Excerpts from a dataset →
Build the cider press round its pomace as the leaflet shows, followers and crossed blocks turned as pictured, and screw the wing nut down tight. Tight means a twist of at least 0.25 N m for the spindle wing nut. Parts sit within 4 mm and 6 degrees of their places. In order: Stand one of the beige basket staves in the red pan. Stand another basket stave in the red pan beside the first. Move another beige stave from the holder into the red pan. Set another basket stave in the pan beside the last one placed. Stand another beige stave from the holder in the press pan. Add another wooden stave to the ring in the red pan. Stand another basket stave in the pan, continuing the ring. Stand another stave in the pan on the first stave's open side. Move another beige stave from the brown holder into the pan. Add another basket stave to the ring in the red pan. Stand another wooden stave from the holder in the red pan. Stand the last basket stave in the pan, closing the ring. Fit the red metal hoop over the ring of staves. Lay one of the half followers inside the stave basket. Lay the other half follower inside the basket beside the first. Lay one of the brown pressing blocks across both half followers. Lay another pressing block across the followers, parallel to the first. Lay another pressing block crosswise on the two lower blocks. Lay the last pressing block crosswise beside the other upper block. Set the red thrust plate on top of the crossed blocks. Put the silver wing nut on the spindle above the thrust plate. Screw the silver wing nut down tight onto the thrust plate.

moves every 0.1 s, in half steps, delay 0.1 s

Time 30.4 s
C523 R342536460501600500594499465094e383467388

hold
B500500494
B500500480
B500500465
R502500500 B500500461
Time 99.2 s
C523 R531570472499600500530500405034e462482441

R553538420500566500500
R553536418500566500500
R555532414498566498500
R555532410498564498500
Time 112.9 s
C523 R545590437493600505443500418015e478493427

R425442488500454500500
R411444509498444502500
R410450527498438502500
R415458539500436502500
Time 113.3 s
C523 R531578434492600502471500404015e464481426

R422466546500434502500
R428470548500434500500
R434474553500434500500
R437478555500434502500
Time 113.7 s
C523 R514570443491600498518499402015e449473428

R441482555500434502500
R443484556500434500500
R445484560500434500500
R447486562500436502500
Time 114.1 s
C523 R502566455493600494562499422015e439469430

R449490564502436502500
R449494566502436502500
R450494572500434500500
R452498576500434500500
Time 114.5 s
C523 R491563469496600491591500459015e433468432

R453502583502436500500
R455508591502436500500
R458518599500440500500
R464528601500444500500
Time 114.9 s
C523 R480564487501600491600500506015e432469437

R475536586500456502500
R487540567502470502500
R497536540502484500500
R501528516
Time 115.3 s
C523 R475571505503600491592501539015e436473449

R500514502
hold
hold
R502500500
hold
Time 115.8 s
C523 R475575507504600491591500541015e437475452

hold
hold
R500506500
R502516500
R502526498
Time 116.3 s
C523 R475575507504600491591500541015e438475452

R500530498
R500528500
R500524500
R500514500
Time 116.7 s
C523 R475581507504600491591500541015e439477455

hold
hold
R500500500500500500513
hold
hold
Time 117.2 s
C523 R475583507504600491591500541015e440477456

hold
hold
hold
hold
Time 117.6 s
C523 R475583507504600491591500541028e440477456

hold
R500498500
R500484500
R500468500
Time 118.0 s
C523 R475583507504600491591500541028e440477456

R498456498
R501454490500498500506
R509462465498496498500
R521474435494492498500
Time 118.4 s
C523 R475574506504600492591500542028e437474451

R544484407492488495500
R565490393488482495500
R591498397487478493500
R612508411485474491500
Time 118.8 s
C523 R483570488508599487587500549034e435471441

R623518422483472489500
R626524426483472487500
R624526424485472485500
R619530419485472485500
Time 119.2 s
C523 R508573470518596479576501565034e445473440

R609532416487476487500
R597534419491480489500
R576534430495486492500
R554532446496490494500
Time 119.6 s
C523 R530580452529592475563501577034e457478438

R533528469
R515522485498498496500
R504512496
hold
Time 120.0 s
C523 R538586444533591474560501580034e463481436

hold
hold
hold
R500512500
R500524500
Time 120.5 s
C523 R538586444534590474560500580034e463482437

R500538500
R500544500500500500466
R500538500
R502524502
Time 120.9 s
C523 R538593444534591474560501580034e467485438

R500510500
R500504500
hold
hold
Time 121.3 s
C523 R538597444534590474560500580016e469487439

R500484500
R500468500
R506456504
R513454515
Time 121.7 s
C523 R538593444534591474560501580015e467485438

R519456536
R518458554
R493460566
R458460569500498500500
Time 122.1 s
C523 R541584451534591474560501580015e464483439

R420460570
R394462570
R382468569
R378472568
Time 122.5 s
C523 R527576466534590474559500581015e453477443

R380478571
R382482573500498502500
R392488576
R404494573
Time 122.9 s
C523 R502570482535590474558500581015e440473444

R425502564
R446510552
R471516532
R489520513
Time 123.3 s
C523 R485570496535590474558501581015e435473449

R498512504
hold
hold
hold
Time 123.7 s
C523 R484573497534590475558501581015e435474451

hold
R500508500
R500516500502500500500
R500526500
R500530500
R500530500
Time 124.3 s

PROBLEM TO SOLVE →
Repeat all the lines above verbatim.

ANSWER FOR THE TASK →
Build the cider press round its pomace as the leaflet shows, followers and crossed blocks turned as pictured, and screw the wing nut down tight. Tight means a twist of at least 0.25 N m for the spindle wing nut. Parts sit within 4 mm and 6 degrees of their places. In order: Stand one of the beige basket staves in the red pan. Stand another basket stave in the red pan beside the first. Move another beige stave from the holder into the red pan. Set another basket stave in the pan beside the last one placed. Stand another beige stave from the holder in the press pan. Add another wooden stave to the ring in the red pan. Stand another basket stave in the pan, continuing the ring. Stand another stave in the pan on the first stave's open side. Move another beige stave from the brown holder into the pan. Add another basket stave to the ring in the red pan. Stand another wooden stave from the holder in the red pan. Stand the last basket stave in the pan, closing the ring. Fit the red metal hoop over the ring of staves. Lay one of the half followers inside the stave basket. Lay the other half follower inside the basket beside the first. Lay one of the brown pressing blocks across both half followers. Lay another pressing block across the followers, parallel to the first. Lay another pressing block crosswise on the two lower blocks. Lay the last pressing block crosswise beside the other upper block. Set the red thrust plate on top of the crossed blocks. Put the silver wing nut on the spindle above the thrust plate. Screw the silver wing nut down tight onto the thrust plate.

moves every 0.1 s, in half steps, delay 0.1 s

Time 30.4 s
C523 R342536460501600500594499465094e383467388

hold
B500500494
B500500480
B500500465
R502500500 B500500461
Time 99.2 s
C523 R531570472499600500530500405034e462482441

R553538420500566500500
R553536418500566500500
R555532414498566498500
R555532410498564498500
Time 112.9 s
C523 R545590437493600505443500418015e478493427

R425442488500454500500
R411444509498444502500
R410450527498438502500
R415458539500436502500
Time 113.3 s
C523 R531578434492600502471500404015e464481426

R422466546500434502500
R428470548500434500500
R434474553500434500500
R437478555500434502500
Time 113.7 s
C523 R514570443491600498518499402015e449473428

R441482555500434502500
R443484556500434500500
R445484560500434500500
R447486562500436502500
Time 114.1 s
C523 R502566455493600494562499422015e439469430

R449490564502436502500
R449494566502436502500
R450494572500434500500
R452498576500434500500
Time 114.5 s
C523 R491563469496600491591500459015e433468432

R453502583502436500500
R455508591502436500500
R458518599500440500500
R464528601500444500500
Time 114.9 s
C523 R480564487501600491600500506015e432469437

R475536586500456502500
R487540567502470502500
R497536540502484500500
R501528516
Time 115.3 s
C523 R475571505503600491592501539015e436473449

R500514502
hold
hold
R502500500
hold
Time 115.8 s
C523 R475575507504600491591500541015e437475452

hold
hold
R500506500
R502516500
R502526498
Time 116.3 s
C523 R475575507504600491591500541015e438475452

R500530498
R500528500
R500524500
R500514500
Time 116.7 s
C523 R475581507504600491591500541015e439477455

hold
hold
R500500500500500500513
hold
hold
Time 117.2 s
C523 R475583507504600491591500541015e440477456

hold
hold
hold
hold
Time 117.6 s
C523 R475583507504600491591500541028e440477456

hold
R500498500
R500484500
R500468500
Time 118.0 s
C523 R475583507504600491591500541028e440477456

R498456498
R501454490500498500506
R509462465498496498500
R521474435494492498500
Time 118.4 s
C523 R475574506504600492591500542028e437474451

R544484407492488495500
R565490393488482495500
R591498397487478493500
R612508411485474491500
Time 118.8 s
C523 R483570488508599487587500549034e435471441

R623518422483472489500
R626524426483472487500
R624526424485472485500
R619530419485472485500
Time 119.2 s
C523 R508573470518596479576501565034e445473440

R609532416487476487500
R597534419491480489500
R576534430495486492500
R554532446496490494500
Time 119.6 s
C523 R530580452529592475563501577034e457478438

R533528469
R515522485498498496500
R504512496
hold
Time 120.0 s
C523 R538586444533591474560501580034e463481436

hold
hold
hold
R500512500
R500524500
Time 120.5 s
C523 R538586444534590474560500580034e463482437

R500538500
R500544500500500500466
R500538500
R502524502
Time 120.9 s
C523 R538593444534591474560501580034e467485438

R500510500
R500504500
hold
hold
Time 121.3 s
C523 R538597444534590474560500580016e469487439

R500484500
R500468500
R506456504
R513454515
Time 121.7 s
C523 R538593444534591474560501580015e467485438

R519456536
R518458554
R493460566
R458460569500498500500
Time 122.1 s
C523 R541584451534591474560501580015e464483439

R420460570
R394462570
R382468569
R378472568
Time 122.5 s
C523 R527576466534590474559500581015e453477443

R380478571
R382482573500498502500
R392488576
R404494573
Time 122.9 s
C523 R502570482535590474558500581015e440473444

R425502564
R446510552
R471516532
R489520513
Time 123.3 s
C523 R485570496535590474558501581015e435473449

R498512504
hold
hold
hold
Time 123.7 s
C523 R484573497534590475558501581015e435474451

hold
R500508500
R500516500502500500500
R500526500
R500530500
R500530500
Time 124.3 s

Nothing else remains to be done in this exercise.